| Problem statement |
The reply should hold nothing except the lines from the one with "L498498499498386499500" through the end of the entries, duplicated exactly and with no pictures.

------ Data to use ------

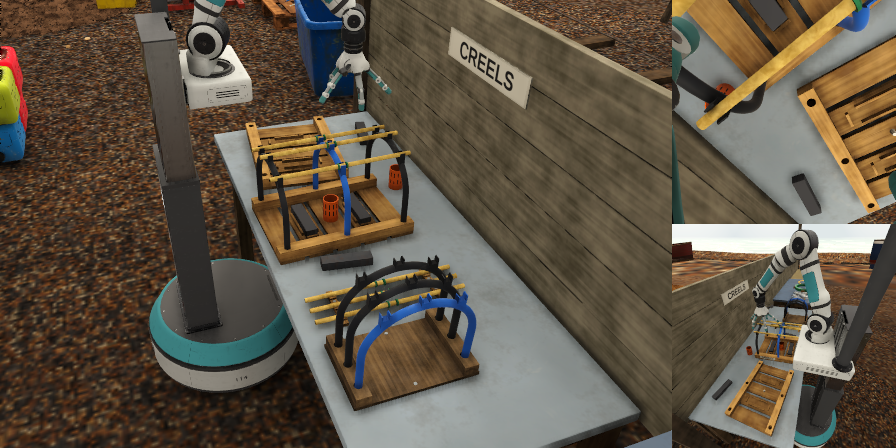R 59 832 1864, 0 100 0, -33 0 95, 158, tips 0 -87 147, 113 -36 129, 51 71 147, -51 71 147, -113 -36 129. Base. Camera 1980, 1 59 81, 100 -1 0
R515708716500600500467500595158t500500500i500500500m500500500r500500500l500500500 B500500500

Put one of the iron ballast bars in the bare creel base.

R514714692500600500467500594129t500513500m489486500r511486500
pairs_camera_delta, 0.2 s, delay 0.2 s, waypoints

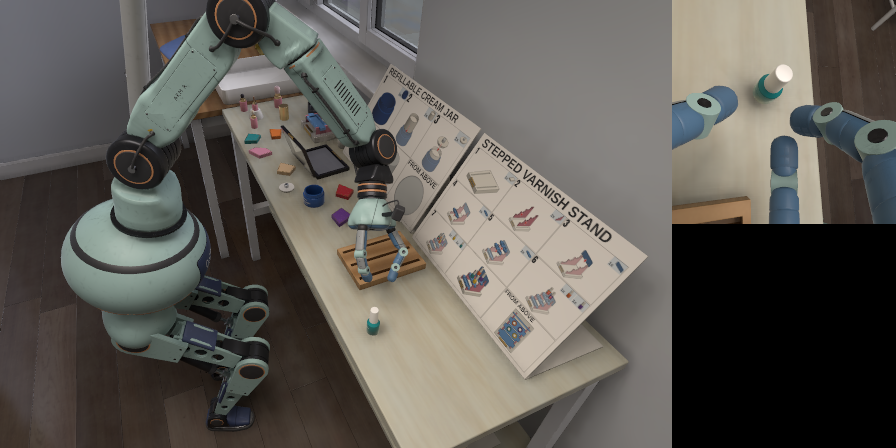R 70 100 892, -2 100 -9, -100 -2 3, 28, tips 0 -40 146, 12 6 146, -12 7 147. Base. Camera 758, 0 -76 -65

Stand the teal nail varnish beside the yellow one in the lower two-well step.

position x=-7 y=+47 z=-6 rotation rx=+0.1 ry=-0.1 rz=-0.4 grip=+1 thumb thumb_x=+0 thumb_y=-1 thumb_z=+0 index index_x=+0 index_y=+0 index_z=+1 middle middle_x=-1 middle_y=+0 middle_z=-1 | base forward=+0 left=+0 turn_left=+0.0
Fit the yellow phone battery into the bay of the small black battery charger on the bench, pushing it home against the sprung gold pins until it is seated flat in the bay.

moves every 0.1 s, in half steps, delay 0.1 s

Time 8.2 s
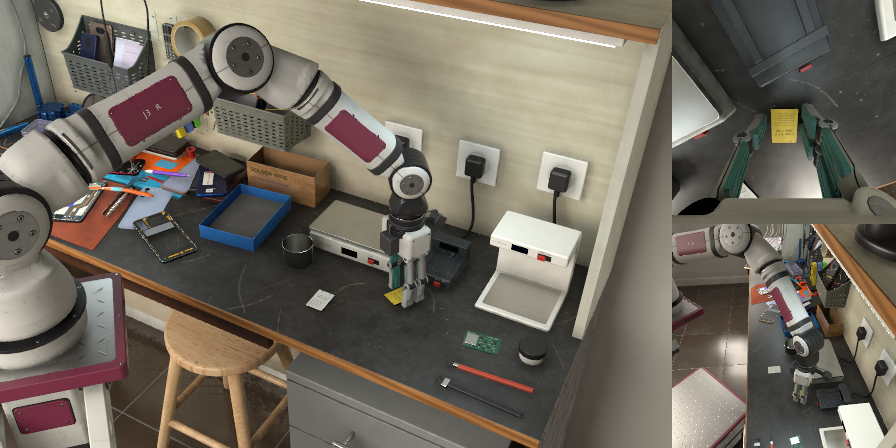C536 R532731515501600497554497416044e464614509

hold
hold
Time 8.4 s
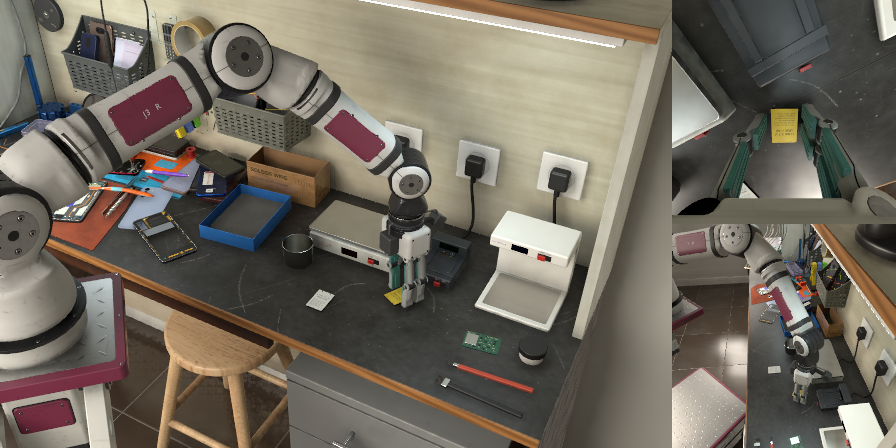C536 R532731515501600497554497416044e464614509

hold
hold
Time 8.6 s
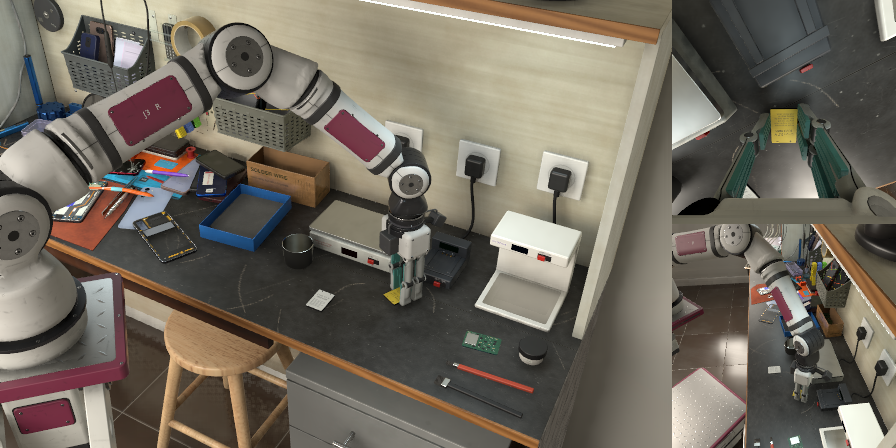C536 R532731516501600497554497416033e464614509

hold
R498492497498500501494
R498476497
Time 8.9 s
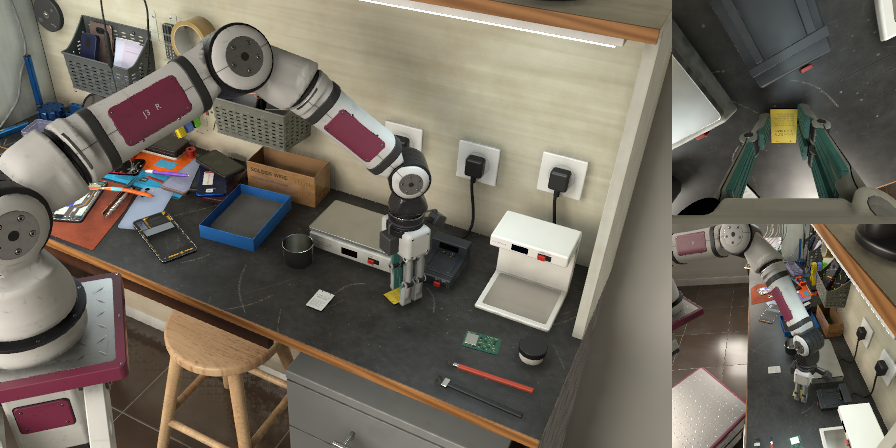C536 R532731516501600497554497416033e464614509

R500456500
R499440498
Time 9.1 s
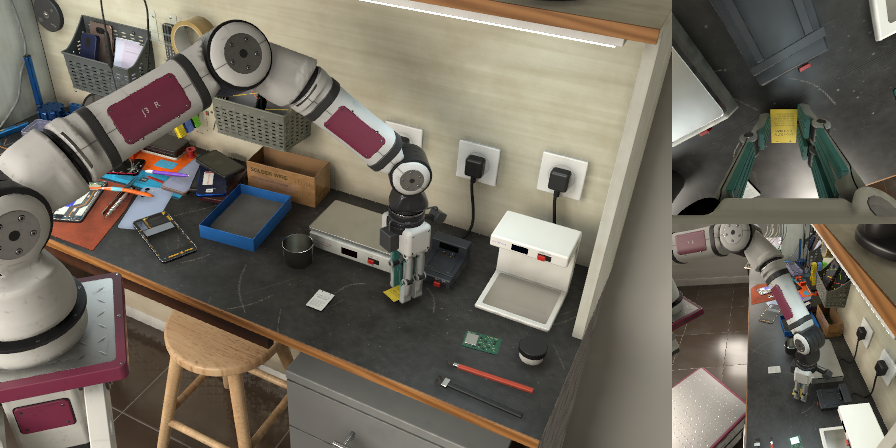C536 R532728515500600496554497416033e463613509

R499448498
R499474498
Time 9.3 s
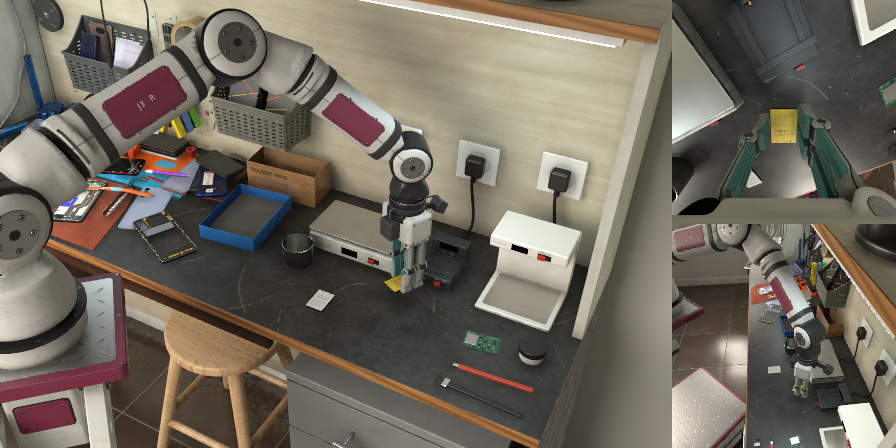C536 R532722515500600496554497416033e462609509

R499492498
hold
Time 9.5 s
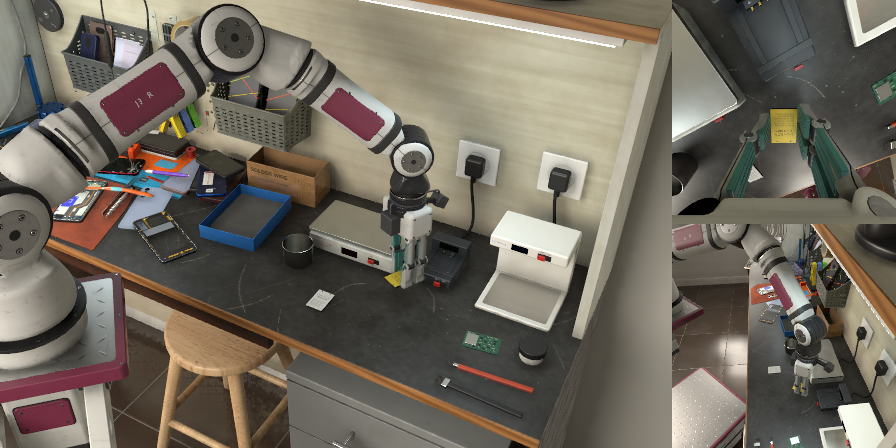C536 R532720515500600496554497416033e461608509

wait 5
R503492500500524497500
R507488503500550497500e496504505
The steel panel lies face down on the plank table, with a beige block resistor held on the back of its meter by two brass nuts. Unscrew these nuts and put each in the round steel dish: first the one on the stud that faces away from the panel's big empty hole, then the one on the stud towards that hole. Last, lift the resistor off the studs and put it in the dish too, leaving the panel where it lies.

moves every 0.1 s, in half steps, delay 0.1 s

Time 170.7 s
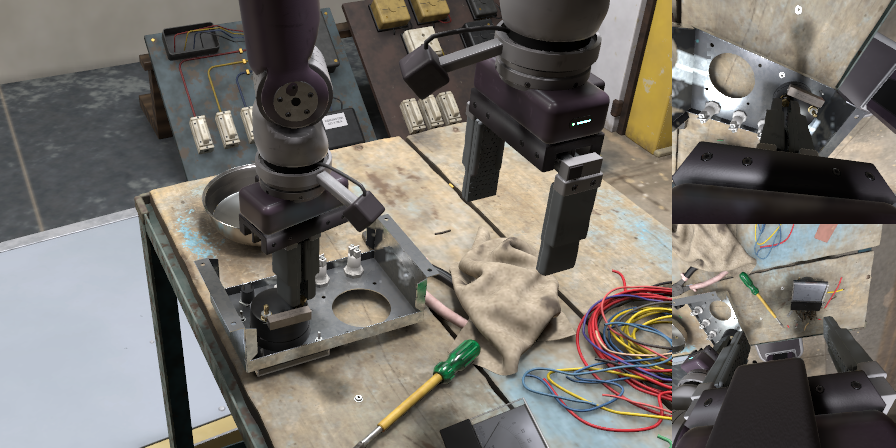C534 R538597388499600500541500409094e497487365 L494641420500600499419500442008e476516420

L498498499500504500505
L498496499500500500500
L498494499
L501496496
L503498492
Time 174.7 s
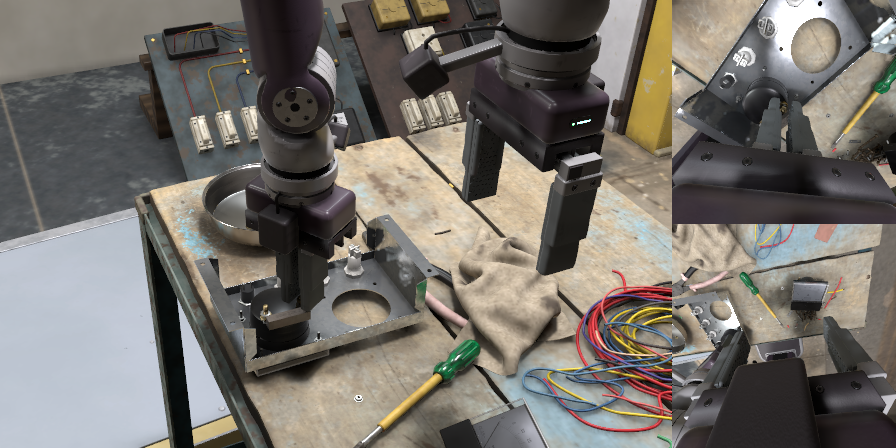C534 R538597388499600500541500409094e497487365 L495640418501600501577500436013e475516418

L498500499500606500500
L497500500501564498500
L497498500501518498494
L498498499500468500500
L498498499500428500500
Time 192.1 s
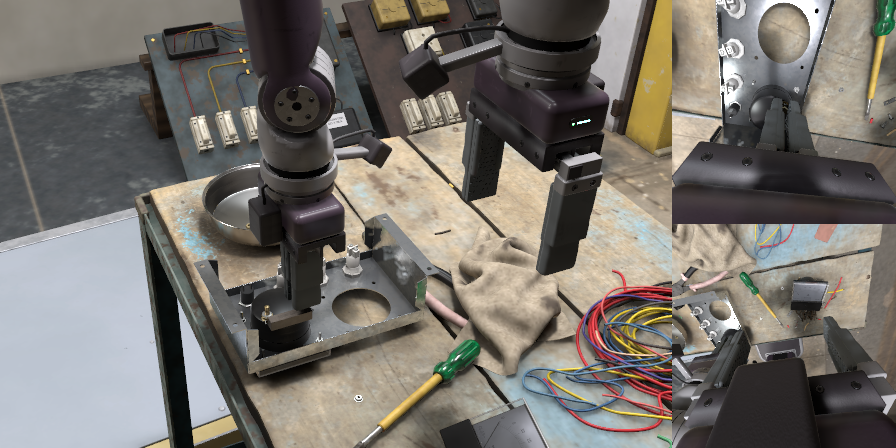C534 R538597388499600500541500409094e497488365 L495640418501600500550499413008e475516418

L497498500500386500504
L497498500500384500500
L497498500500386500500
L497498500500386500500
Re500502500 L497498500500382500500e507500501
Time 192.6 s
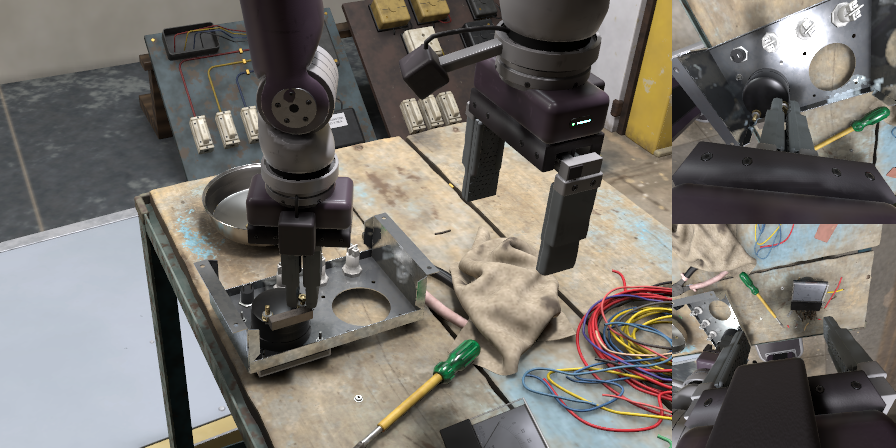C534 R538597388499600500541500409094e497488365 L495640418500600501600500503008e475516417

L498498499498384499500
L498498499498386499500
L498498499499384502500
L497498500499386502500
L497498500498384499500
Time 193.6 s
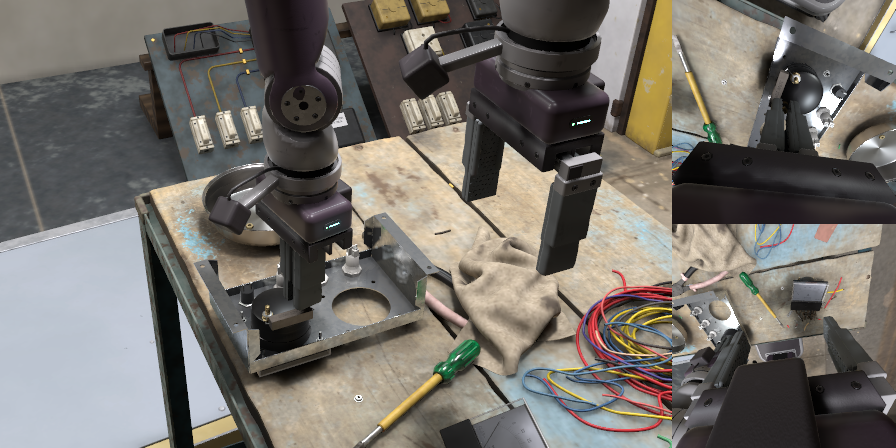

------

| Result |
L498498499498386499500
L498498499499384502500
L497498500499386502500
L497498500498384499500
Time 193.6 s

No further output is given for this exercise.